Our proposed framework focuses on the similarity assessment of folkloric dances, using data from heterogeneous sources; i.e., data from high-cost devices such as VICON and low-cost devices such as Kinect II using predefined choreographic sequences. Research outcomes target on the underlying relationships among dances captured using the VICON and Kinect systems (see Table 2).

VICON is a high-cost, motion-capturing system, which exploits markers attached on dancers’ joints to extract motion variations and the trajectory of a choreography. The VICON motion-capturing system requires i) a properly equipped room of cameras and trackers, ii) experienced staff to manage the VICON devices, iii) a pre-capturing procedure, which is obligatory to calibrate the whole system. On the other hand, Kinect II is a low-cost depth sensor, which requires no markers to extract the depth and humans’ skeleton joints. This makes Kinect II applicable to non-professional users (everybody) from any environment (everywhere) and at any time. However, the captured trajectories are not as accurate as the ones extracted by the VICON system.

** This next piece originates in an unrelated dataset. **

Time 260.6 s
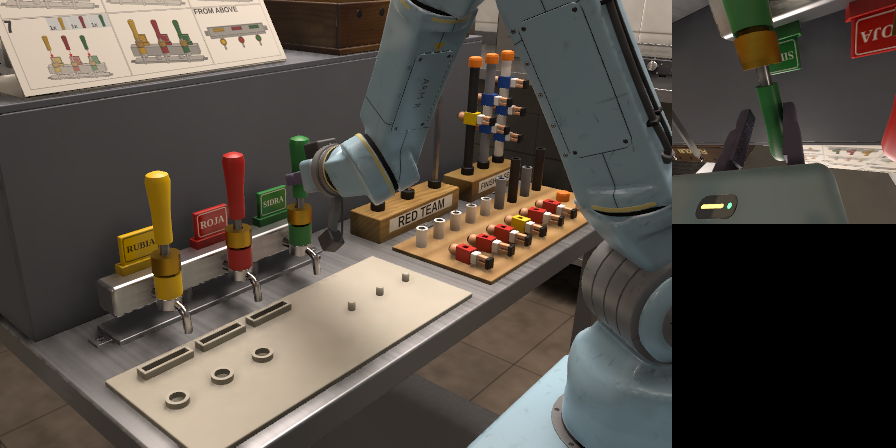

Consequently, the Kinect II device can be used as an in-home learning tool for most of dance choreographies by simple (non-experienced) users. This paper relates dance motion trajectories captured by the accurate VICON and the non-accurate Kinect II system. A Dynamic Time Warping (DTW) methodology is adopted to find out similarities/dissimilarities between the two devices, considering as accurate reference dance motion trajectory the one derived from the VICON system. DTW algorithm can localize dance steps patterns which cannot be accurately represented by the Kinect system and patterns that Kinect can be sufficiently described.

The contribution of this work can be summarized in the following: First, we present a comparative study on trajectory similarity estimation approaches, on data obtained by two types of sensors, using a complex dataset with challenging choreographic sequences, where joint movements are often varied and unstructured. Furthermore, the conducted experiments indicate that if significant levels of precision are ensured during initial data collection, design, development, and fine-tuning of the system, then low-cost and widely popular motion-capturing sensors, such as Kinect II, suffice to provide a smooth and integrated experience on the user end, which would allow for relevant educational or entertainment applications to be adopted at scale.

The remainder of this paper is organized as follows: Section 2 describes the proposed methodology; Section 3 presents the Dynamic Time Warping framework; Section 4 provides an experimental evaluation of the proposed methods and Section 5 concludes the paper with a summary of findings.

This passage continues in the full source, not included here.